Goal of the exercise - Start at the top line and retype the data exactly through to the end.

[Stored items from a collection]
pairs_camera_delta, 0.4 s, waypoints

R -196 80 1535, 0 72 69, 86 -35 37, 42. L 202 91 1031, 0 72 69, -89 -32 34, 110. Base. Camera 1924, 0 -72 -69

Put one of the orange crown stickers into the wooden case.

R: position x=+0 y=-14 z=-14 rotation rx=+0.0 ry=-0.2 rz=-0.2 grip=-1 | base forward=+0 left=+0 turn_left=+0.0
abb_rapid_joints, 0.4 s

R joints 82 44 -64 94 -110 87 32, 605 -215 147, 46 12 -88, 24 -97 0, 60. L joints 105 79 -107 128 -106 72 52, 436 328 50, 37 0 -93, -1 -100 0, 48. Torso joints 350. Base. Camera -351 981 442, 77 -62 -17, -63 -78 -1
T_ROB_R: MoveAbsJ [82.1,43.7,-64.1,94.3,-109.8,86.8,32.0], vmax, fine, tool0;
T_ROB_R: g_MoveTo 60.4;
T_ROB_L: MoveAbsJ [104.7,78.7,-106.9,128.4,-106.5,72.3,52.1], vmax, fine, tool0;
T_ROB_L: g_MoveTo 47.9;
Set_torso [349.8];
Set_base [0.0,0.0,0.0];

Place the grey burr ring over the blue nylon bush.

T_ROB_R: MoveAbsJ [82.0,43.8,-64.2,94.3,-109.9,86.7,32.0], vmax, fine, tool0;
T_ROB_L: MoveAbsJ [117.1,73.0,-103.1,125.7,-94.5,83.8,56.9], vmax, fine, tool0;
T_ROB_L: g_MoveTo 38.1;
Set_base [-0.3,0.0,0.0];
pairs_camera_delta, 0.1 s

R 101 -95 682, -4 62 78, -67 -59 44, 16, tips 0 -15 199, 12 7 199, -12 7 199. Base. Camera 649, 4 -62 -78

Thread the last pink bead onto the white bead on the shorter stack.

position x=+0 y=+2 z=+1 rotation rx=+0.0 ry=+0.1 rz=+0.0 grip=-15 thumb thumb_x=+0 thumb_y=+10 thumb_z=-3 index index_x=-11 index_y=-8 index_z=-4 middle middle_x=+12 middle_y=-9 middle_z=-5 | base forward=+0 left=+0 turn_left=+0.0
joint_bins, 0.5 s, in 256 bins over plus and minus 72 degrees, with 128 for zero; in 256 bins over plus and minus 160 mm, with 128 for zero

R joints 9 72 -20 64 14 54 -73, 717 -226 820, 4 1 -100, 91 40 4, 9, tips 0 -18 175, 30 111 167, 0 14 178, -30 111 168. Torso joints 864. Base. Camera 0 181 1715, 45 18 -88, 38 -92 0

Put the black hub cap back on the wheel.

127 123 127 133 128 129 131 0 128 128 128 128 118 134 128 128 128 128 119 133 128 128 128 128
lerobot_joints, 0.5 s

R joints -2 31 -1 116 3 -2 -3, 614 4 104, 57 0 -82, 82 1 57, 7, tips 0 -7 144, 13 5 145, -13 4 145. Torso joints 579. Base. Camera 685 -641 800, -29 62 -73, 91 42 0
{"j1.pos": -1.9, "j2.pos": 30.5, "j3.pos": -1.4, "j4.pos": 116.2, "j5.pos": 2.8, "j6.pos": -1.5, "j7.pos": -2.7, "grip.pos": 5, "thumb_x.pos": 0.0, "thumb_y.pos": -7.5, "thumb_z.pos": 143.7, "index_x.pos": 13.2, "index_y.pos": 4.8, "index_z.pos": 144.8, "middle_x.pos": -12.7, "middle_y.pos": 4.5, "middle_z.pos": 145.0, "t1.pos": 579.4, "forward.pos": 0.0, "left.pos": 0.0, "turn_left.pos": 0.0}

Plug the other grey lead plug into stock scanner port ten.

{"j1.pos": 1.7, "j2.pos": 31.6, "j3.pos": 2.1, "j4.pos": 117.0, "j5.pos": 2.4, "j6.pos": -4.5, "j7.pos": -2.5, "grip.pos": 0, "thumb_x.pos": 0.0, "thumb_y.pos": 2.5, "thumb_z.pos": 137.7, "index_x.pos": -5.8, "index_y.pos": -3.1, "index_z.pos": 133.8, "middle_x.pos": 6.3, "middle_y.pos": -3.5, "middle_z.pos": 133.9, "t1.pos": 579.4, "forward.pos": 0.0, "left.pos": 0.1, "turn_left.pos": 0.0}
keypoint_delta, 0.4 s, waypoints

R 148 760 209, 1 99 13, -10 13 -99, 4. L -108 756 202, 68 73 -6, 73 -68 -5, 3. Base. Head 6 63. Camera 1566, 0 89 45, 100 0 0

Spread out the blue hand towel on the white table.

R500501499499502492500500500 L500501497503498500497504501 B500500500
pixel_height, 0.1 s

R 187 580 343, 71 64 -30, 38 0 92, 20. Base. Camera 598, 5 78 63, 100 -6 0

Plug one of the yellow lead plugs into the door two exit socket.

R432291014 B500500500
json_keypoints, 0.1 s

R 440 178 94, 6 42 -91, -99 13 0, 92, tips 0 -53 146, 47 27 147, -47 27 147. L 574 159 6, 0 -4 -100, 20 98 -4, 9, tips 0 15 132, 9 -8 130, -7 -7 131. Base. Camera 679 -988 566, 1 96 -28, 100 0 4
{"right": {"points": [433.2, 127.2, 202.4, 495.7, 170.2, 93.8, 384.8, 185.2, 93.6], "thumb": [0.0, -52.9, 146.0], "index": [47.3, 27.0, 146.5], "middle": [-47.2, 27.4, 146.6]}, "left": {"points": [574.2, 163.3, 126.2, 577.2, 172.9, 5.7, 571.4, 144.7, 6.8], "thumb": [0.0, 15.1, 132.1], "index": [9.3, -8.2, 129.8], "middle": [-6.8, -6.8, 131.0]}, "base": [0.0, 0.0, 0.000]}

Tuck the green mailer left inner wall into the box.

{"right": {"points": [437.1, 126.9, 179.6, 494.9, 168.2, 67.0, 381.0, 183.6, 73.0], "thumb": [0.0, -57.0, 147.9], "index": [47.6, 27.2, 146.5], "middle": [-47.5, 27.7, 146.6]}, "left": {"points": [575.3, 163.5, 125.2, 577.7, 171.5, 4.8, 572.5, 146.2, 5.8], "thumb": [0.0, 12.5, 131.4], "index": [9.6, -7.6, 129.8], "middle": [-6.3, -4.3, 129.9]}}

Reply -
pairs_camera_delta, 0.4 s, waypoints

R -196 80 1535, 0 72 69, 86 -35 37, 42. L 202 91 1031, 0 72 69, -89 -32 34, 110. Base. Camera 1924, 0 -72 -69

Put one of the orange crown stickers into the wooden case.

R: position x=+0 y=-14 z=-14 rotation rx=+0.0 ry=-0.2 rz=-0.2 grip=-1 | base forward=+0 left=+0 turn_left=+0.0
abb_rapid_joints, 0.4 s

R joints 82 44 -64 94 -110 87 32, 605 -215 147, 46 12 -88, 24 -97 0, 60. L joints 105 79 -107 128 -106 72 52, 436 328 50, 37 0 -93, -1 -100 0, 48. Torso joints 350. Base. Camera -351 981 442, 77 -62 -17, -63 -78 -1
T_ROB_R: MoveAbsJ [82.1,43.7,-64.1,94.3,-109.8,86.8,32.0], vmax, fine, tool0;
T_ROB_R: g_MoveTo 60.4;
T_ROB_L: MoveAbsJ [104.7,78.7,-106.9,128.4,-106.5,72.3,52.1], vmax, fine, tool0;
T_ROB_L: g_MoveTo 47.9;
Set_torso [349.8];
Set_base [0.0,0.0,0.0];

Place the grey burr ring over the blue nylon bush.

T_ROB_R: MoveAbsJ [82.0,43.8,-64.2,94.3,-109.9,86.7,32.0], vmax, fine, tool0;
T_ROB_L: MoveAbsJ [117.1,73.0,-103.1,125.7,-94.5,83.8,56.9], vmax, fine, tool0;
T_ROB_L: g_MoveTo 38.1;
Set_base [-0.3,0.0,0.0];
pairs_camera_delta, 0.1 s

R 101 -95 682, -4 62 78, -67 -59 44, 16, tips 0 -15 199, 12 7 199, -12 7 199. Base. Camera 649, 4 -62 -78

Thread the last pink bead onto the white bead on the shorter stack.

position x=+0 y=+2 z=+1 rotation rx=+0.0 ry=+0.1 rz=+0.0 grip=-15 thumb thumb_x=+0 thumb_y=+10 thumb_z=-3 index index_x=-11 index_y=-8 index_z=-4 middle middle_x=+12 middle_y=-9 middle_z=-5 | base forward=+0 left=+0 turn_left=+0.0
joint_bins, 0.5 s, in 256 bins over plus and minus 72 degrees, with 128 for zero; in 256 bins over plus and minus 160 mm, with 128 for zero

R joints 9 72 -20 64 14 54 -73, 717 -226 820, 4 1 -100, 91 40 4, 9, tips 0 -18 175, 30 111 167, 0 14 178, -30 111 168. Torso joints 864. Base. Camera 0 181 1715, 45 18 -88, 38 -92 0

Put the black hub cap back on the wheel.

127 123 127 133 128 129 131 0 128 128 128 128 118 134 128 128 128 128 119 133 128 128 128 128
lerobot_joints, 0.5 s

R joints -2 31 -1 116 3 -2 -3, 614 4 104, 57 0 -82, 82 1 57, 7, tips 0 -7 144, 13 5 145, -13 4 145. Torso joints 579. Base. Camera 685 -641 800, -29 62 -73, 91 42 0
{"j1.pos": -1.9, "j2.pos": 30.5, "j3.pos": -1.4, "j4.pos": 116.2, "j5.pos": 2.8, "j6.pos": -1.5, "j7.pos": -2.7, "grip.pos": 5, "thumb_x.pos": 0.0, "thumb_y.pos": -7.5, "thumb_z.pos": 143.7, "index_x.pos": 13.2, "index_y.pos": 4.8, "index_z.pos": 144.8, "middle_x.pos": -12.7, "middle_y.pos": 4.5, "middle_z.pos": 145.0, "t1.pos": 579.4, "forward.pos": 0.0, "left.pos": 0.0, "turn_left.pos": 0.0}

Plug the other grey lead plug into stock scanner port ten.

{"j1.pos": 1.7, "j2.pos": 31.6, "j3.pos": 2.1, "j4.pos": 117.0, "j5.pos": 2.4, "j6.pos": -4.5, "j7.pos": -2.5, "grip.pos": 0, "thumb_x.pos": 0.0, "thumb_y.pos": 2.5, "thumb_z.pos": 137.7, "index_x.pos": -5.8, "index_y.pos": -3.1, "index_z.pos": 133.8, "middle_x.pos": 6.3, "middle_y.pos": -3.5, "middle_z.pos": 133.9, "t1.pos": 579.4, "forward.pos": 0.0, "left.pos": 0.1, "turn_left.pos": 0.0}
keypoint_delta, 0.4 s, waypoints

R 148 760 209, 1 99 13, -10 13 -99, 4. L -108 756 202, 68 73 -6, 73 -68 -5, 3. Base. Head 6 63. Camera 1566, 0 89 45, 100 0 0

Spread out the blue hand towel on the white table.

R500501499499502492500500500 L500501497503498500497504501 B500500500
pixel_height, 0.1 s

R 187 580 343, 71 64 -30, 38 0 92, 20. Base. Camera 598, 5 78 63, 100 -6 0

Plug one of the yellow lead plugs into the door two exit socket.

R432291014 B500500500
json_keypoints, 0.1 s

R 440 178 94, 6 42 -91, -99 13 0, 92, tips 0 -53 146, 47 27 147, -47 27 147. L 574 159 6, 0 -4 -100, 20 98 -4, 9, tips 0 15 132, 9 -8 130, -7 -7 131. Base. Camera 679 -988 566, 1 96 -28, 100 0 4
{"right": {"points": [433.2, 127.2, 202.4, 495.7, 170.2, 93.8, 384.8, 185.2, 93.6], "thumb": [0.0, -52.9, 146.0], "index": [47.3, 27.0, 146.5], "middle": [-47.2, 27.4, 146.6]}, "left": {"points": [574.2, 163.3, 126.2, 577.2, 172.9, 5.7, 571.4, 144.7, 6.8], "thumb": [0.0, 15.1, 132.1], "index": [9.3, -8.2, 129.8], "middle": [-6.8, -6.8, 131.0]}, "base": [0.0, 0.0, 0.000]}

Tuck the green mailer left inner wall into the box.

{"right": {"points": [437.1, 126.9, 179.6, 494.9, 168.2, 67.0, 381.0, 183.6, 73.0], "thumb": [0.0, -57.0, 147.9], "index": [47.6, 27.2, 146.5], "middle": [-47.5, 27.7, 146.6]}, "left": {"points": [575.3, 163.5, 125.2, 577.7, 171.5, 4.8, 572.5, 146.2, 5.8], "thumb": [0.0, 12.5, 131.4], "index": [9.6, -7.6, 129.8], "middle": [-6.3, -4.3, 129.9]}}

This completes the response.